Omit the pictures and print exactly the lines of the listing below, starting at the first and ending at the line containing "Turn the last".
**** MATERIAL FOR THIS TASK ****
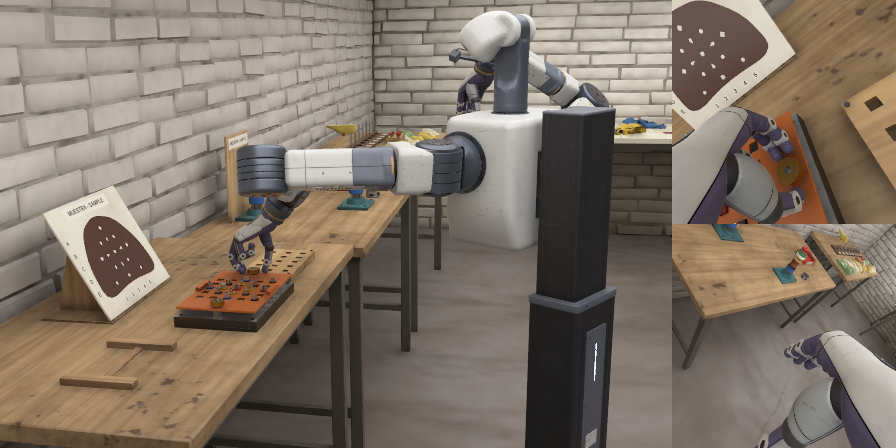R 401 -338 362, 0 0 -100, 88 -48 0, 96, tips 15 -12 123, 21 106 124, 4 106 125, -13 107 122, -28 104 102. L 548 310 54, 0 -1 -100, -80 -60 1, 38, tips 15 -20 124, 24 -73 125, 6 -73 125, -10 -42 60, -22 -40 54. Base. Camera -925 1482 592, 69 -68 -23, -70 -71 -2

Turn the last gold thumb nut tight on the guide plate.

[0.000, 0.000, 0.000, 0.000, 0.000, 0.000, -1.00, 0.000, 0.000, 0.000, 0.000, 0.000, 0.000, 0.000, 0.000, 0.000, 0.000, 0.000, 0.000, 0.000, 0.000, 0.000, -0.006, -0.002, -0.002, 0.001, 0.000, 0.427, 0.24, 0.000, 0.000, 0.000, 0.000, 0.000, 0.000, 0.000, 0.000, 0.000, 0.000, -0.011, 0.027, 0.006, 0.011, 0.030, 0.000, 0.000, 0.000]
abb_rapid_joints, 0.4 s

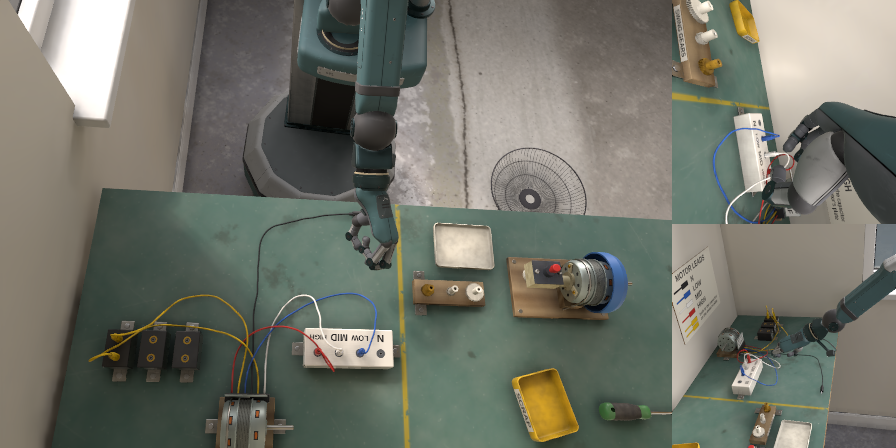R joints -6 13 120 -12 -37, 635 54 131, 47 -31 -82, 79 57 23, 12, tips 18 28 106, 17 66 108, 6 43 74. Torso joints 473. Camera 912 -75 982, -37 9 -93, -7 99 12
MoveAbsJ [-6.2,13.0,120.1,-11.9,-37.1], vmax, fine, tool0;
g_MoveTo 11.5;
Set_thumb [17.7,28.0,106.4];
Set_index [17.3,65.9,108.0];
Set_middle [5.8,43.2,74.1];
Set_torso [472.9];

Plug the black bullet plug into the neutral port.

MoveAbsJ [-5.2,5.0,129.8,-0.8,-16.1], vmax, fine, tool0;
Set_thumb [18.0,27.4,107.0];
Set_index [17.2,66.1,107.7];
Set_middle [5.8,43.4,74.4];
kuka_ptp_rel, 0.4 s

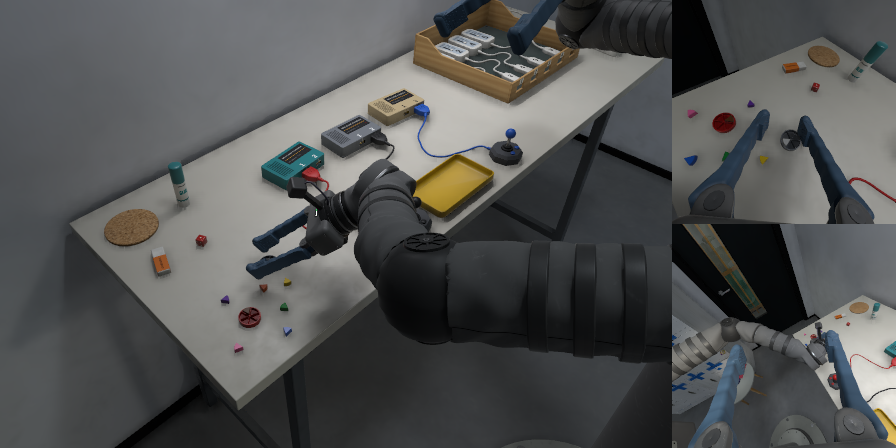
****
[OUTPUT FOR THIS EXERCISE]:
R 401 -338 362, 0 0 -100, 88 -48 0, 96, tips 15 -12 123, 21 106 124, 4 106 125, -13 107 122, -28 104 102. L 548 310 54, 0 -1 -100, -80 -60 1, 38, tips 15 -20 124, 24 -73 125, 6 -73 125, -10 -42 60, -22 -40 54. Base. Camera -925 1482 592, 69 -68 -23, -70 -71 -2

Turn the last gold thumb nut tight on the guide plate.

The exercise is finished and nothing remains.